What coordinate systems are you planning to support? Cartesian, geographic, etc. In case you decided to implement algorithm for one coordinate system, would the same algortihm theoretically work with different ones or would different algorithm be required?
2. Triangulation
So triangulation is basically a triangle mesh represented by arrays of vertices and indexes, correct? If that's the case then maybe we need more general mesh concept?
If the result of triangulation is a mesh then why do you need triangle concept as 3-point ring? Wouldn't a view/proxy used internally in your algorithm and storing iterators/pointers to vertices in the mesh be enough?
You mentioned Boost.Graph. Would your algorithm depend on this library? If possible we should avoid dependencies. If it doesn't depend then we could still have concepts compatible with other libraries so the same types can be easily adapted to work with both.
left-of-predicate in Boost.Geometry is called "side strategy" and is implemented for all supported coordinate systems. in-circle-predicate however is not. It also looks like more complex operation since you have to find a center of the circle and then check if a point is inside it. In Boost.Geometry this would be divided into centroid() and distance(). So my guess is that the in-circle-predicate should be divided into more basic building blocks. However I'm not sure if the center of the circle is the same as barycenter in non-cartesian coordinate systems. Furthermore Boost.Geometry doesn't have non-cartesian centroid yet. Even if you do not support geographic triangulation right now we should do theoretical work and prepare the interface for future extensions, i.e. know what basic coordinate-system-dependant operations will be needed in the future.
In case you wanted to work on centroid too, geographic centroid could be yet another whole project for GSoC, we were actually considering to add it. ;)
3. Randomization
Just an idea about the generalization of the interface. I can imagine that someone may want to generate points in the interior of a polygon and someone else may want points in the interior or on the boundary, etc. With current design you'd have to add more function names for various conbinations, correct? In Boost.Geometry we use the standard topological definitions, e.g. here: https://en.wikipedia.org/wiki/DE-9IM. So one possibility is to have one function and take parameters defining where your random points should be, in the interior or boundary or exterior of a geometry, but...
AFAIU the rejection_generator would be a special case of a generator capable to take spatial predicates defining returned points. In this case returning points that are let's say within(A) && ! covered_by(B) (so in the interior of A and in the exterior of B). So another possibility is to have a generator taking general spatial predicates. Furthermore, the above (points in interior/boundary/exterior) could also be achieved with this approach.
Note also that performing randomization for arbitrary geometries would be supported with this interface, also e.g. N random points within multipoint.
It is also possible to decide to go this way but do not implement all elements right now. In such case we could think about the interface and be prepared for extensions in the future. E.g. for now support only something like this:
namespace bg = boost::geometry; bg::rng::generate(bg::rng::within(A), output);
Just a thought.
Adam
_______________________________________________ Unsubscribe & other changes: http://lists.boost.org/mailman/listinfo.cgi/boost
Hi Vissarion, sorry for the double post, I have only received your e-mail after posting my response to Adam.
Hi Tinko, Adam,
thanks for the interest in the project!
In general I find your proposal good but a bit overambitious.

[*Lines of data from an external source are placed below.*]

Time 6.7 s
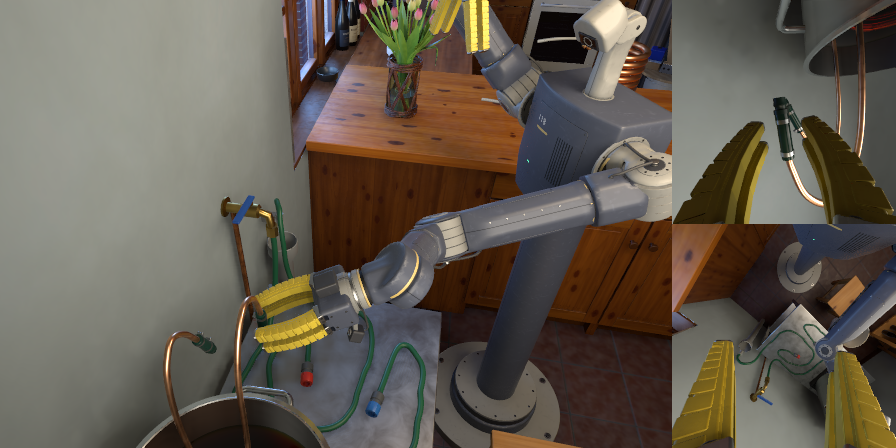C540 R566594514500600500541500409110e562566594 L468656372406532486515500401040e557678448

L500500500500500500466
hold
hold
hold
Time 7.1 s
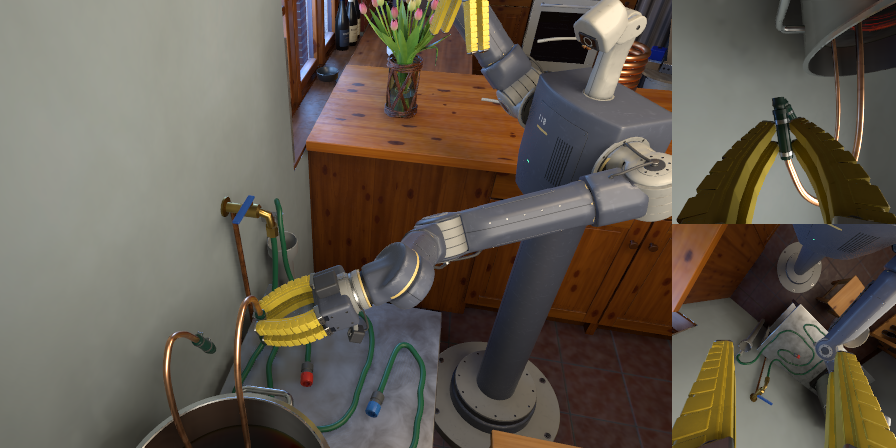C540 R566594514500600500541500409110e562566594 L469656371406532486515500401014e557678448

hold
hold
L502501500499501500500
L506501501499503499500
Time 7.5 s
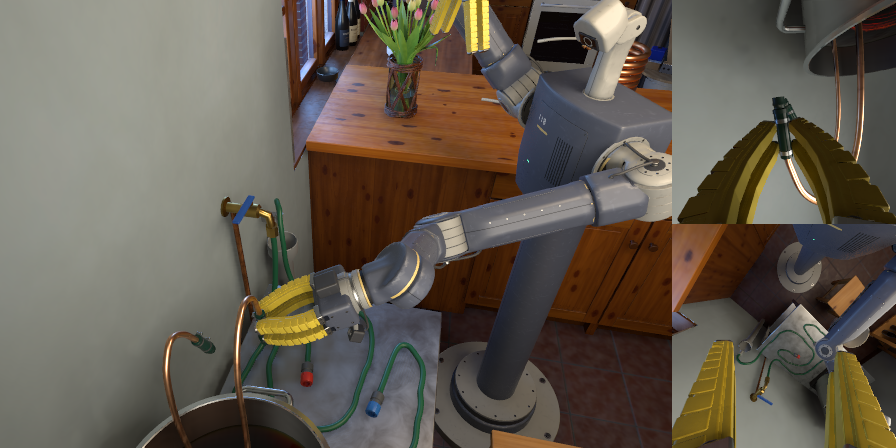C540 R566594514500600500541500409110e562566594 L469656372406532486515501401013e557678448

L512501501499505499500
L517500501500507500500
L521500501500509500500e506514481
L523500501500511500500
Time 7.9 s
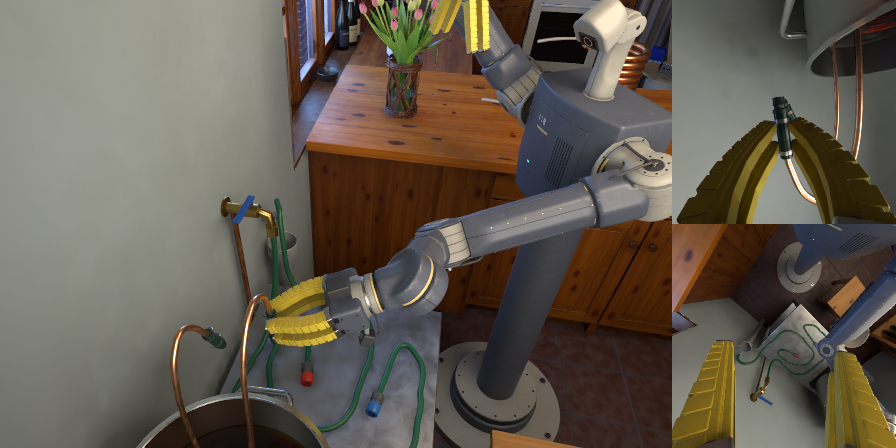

I understand, and since this is the second advice in that direction I will try to limit the proposal.
I am mainly covered by Adam's response but I have a few comments.
1. Apart from the two projects (triangulation and random generators) your project includes one more, namely "robust geometric predicates" that could be a solely GSOC project. This is not described in the proposal but what I am understanding is something like this http://www.cs.cmu.edu/~quake/robust.html (there are many solutions for robust predicates I just named one) to be done for both "orientation" (aka side) and "in-circle" predicate and for all 3 coordinate systems.

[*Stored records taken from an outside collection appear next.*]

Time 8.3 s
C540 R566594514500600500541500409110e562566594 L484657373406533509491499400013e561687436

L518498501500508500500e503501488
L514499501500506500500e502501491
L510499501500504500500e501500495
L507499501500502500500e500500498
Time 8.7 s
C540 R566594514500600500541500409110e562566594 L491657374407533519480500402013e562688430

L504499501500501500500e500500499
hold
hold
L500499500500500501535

This (what Shewchuck described as Adaptive A in his short paper "Robust Adaptive Floating-Point Geometric Predicates") was indeed the solution that I had in mind.
What I propose is to either focus on one topic (e.g. Delaunay triangulations) and go further in coordinate system support etc. or do Delaunay and random generators only for cartesian. In any case you can include more topics as extras. In other words there will not be a problem if you do more that you propose.
I understand. Both (Delaunay triangulation for more then cartesian coordinates and Delaunay + random generators for cartesian) are interesting. I have a slight preference towards doing Delaunay triangulation and random generators for cartesian coordinates and add extras if the work is done early in the GSoC. In that case, I would specify in my proposal that I propose these things for cartesian coordinates. This is just a slight preference, though, and if the maintainers would deem Delaunay for cartesian and other coordinates more useful, I would do that and rewrite my proposal accordingly. Thank you for your feedback as well and kind regards, Tinko Bartels -- Sent from: http://boost.2283326.n4.nabble.com/Boost-Dev-f2600599.html
Hi Adam, thank your for your extensive feedback. I'll try to address all questions.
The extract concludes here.